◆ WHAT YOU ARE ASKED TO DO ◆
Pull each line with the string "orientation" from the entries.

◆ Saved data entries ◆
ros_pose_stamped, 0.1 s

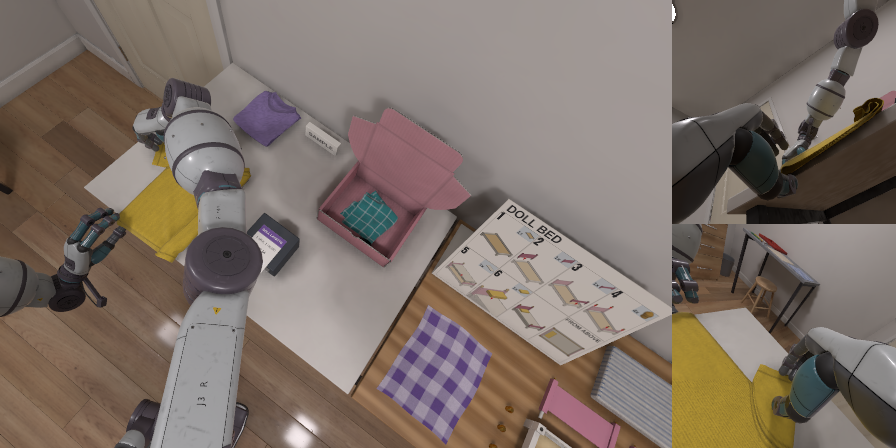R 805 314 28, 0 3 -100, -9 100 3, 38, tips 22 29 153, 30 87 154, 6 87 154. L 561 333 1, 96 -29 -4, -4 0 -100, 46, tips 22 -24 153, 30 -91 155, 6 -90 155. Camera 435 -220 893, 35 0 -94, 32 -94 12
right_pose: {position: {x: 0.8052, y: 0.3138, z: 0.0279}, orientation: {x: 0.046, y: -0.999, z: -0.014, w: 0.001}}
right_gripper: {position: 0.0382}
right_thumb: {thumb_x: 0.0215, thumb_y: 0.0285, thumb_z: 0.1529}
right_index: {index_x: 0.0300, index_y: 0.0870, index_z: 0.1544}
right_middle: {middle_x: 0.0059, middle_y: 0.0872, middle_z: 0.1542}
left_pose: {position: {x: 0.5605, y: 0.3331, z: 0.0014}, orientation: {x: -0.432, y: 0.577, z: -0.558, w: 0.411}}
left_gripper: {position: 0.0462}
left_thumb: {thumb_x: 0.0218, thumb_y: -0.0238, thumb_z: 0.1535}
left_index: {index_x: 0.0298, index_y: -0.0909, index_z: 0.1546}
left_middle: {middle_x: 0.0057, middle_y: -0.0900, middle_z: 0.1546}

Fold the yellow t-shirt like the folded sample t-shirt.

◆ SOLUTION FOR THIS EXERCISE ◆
right_pose: {position: {x: 0.8052, y: 0.3138, z: 0.0279}, orientation: {x: 0.046, y: -0.999, z: -0.014, w: 0.001}}
left_pose: {position: {x: 0.5605, y: 0.3331, z: 0.0014}, orientation: {x: -0.432, y: 0.577, z: -0.558, w: 0.411}}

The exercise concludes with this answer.